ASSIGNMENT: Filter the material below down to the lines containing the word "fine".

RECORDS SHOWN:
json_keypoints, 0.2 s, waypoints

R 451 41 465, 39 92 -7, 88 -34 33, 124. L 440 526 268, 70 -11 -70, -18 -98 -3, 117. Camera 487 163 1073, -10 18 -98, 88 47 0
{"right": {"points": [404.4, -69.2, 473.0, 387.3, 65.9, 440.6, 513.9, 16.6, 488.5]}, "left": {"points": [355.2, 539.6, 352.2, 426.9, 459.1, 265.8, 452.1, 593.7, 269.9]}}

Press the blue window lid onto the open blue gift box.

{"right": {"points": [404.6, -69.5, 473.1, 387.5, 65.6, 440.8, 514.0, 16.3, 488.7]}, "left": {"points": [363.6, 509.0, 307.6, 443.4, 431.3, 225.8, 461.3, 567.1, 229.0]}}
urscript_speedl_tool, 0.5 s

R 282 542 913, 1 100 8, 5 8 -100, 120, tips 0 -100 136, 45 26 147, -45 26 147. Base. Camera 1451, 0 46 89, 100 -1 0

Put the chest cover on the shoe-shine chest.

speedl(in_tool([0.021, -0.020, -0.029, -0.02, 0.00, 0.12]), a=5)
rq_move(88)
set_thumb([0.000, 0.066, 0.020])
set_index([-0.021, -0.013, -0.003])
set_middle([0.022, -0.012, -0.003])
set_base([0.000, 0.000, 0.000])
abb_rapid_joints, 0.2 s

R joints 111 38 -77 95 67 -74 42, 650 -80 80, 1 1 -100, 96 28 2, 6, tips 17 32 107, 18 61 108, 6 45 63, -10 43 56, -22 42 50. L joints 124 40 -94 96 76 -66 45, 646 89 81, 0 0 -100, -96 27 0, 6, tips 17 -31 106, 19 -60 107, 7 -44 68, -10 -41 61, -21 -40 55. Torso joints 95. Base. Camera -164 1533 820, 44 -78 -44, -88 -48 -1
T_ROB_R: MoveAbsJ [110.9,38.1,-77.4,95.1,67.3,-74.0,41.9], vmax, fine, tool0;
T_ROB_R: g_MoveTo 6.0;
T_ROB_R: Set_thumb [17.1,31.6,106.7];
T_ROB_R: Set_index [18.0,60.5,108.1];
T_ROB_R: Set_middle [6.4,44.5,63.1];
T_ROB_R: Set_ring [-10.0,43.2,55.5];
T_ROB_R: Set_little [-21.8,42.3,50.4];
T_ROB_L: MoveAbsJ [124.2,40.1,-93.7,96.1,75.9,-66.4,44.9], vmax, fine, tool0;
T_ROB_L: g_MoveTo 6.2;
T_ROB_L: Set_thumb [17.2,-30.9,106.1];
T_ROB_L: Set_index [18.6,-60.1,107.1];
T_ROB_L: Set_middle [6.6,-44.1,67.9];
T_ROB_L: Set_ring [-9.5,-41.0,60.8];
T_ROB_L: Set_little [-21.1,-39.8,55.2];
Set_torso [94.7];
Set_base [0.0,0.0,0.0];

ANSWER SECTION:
T_ROB_R: MoveAbsJ [110.9,38.1,-77.4,95.1,67.3,-74.0,41.9], vmax, fine, tool0;
T_ROB_L: MoveAbsJ [124.2,40.1,-93.7,96.1,75.9,-66.4,44.9], vmax, fine, tool0;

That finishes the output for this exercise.